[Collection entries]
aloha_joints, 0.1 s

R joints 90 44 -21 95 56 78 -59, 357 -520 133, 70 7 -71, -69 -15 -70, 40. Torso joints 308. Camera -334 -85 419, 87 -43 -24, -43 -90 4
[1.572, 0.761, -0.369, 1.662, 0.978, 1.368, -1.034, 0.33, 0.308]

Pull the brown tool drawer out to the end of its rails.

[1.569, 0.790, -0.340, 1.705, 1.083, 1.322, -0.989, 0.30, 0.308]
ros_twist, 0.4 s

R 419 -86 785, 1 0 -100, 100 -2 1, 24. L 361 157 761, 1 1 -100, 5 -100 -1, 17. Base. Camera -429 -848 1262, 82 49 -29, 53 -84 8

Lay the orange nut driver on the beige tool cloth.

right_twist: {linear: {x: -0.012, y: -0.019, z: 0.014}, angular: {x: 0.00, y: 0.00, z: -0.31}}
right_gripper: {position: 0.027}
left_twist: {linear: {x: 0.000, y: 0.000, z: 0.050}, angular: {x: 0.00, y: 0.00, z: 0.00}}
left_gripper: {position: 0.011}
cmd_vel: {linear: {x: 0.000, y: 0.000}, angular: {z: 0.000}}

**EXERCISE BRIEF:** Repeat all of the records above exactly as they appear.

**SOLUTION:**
aloha_joints, 0.1 s

R joints 90 44 -21 95 56 78 -59, 357 -520 133, 70 7 -71, -69 -15 -70, 40. Torso joints 308. Camera -334 -85 419, 87 -43 -24, -43 -90 4
[1.572, 0.761, -0.369, 1.662, 0.978, 1.368, -1.034, 0.33, 0.308]

Pull the brown tool drawer out to the end of its rails.

[1.569, 0.790, -0.340, 1.705, 1.083, 1.322, -0.989, 0.30, 0.308]
ros_twist, 0.4 s

R 419 -86 785, 1 0 -100, 100 -2 1, 24. L 361 157 761, 1 1 -100, 5 -100 -1, 17. Base. Camera -429 -848 1262, 82 49 -29, 53 -84 8

Lay the orange nut driver on the beige tool cloth.

right_twist: {linear: {x: -0.012, y: -0.019, z: 0.014}, angular: {x: 0.00, y: 0.00, z: -0.31}}
right_gripper: {position: 0.027}
left_twist: {linear: {x: 0.000, y: 0.000, z: 0.050}, angular: {x: 0.00, y: 0.00, z: 0.00}}
left_gripper: {position: 0.011}
cmd_vel: {linear: {x: 0.000, y: 0.000}, angular: {z: 0.000}}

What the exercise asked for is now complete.